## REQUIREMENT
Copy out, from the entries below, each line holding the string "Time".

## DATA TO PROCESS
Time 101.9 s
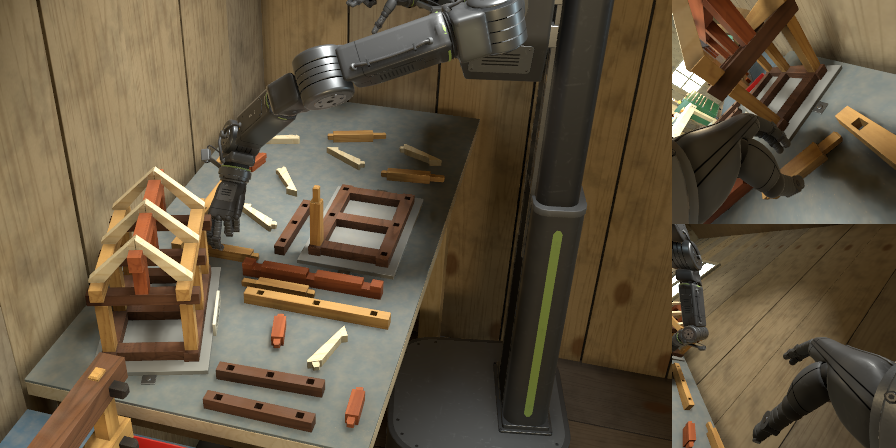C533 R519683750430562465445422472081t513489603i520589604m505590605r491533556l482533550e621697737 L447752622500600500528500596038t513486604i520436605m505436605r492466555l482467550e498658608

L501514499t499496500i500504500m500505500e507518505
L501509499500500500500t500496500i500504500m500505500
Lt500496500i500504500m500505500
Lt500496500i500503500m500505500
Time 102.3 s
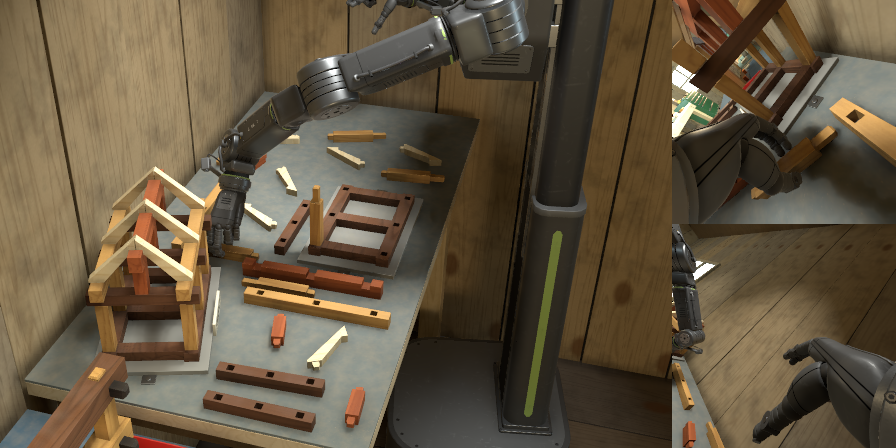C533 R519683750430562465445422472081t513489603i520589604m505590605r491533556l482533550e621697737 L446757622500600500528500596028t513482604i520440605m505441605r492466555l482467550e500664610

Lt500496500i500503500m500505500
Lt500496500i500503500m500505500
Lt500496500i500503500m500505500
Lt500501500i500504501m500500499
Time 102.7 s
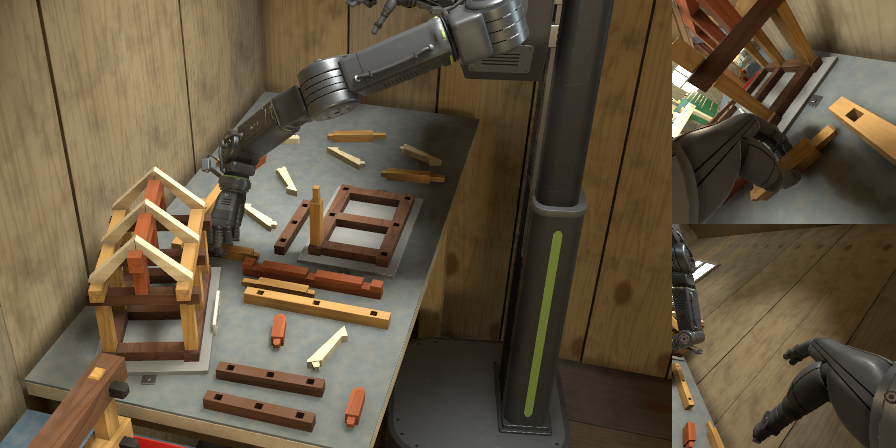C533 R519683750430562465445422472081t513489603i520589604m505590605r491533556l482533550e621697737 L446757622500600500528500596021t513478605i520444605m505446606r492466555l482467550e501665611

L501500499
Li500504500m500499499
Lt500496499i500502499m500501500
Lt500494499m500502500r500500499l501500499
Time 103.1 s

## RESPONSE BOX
Time 101.9 s
Time 102.3 s
Time 102.7 s
Time 103.1 s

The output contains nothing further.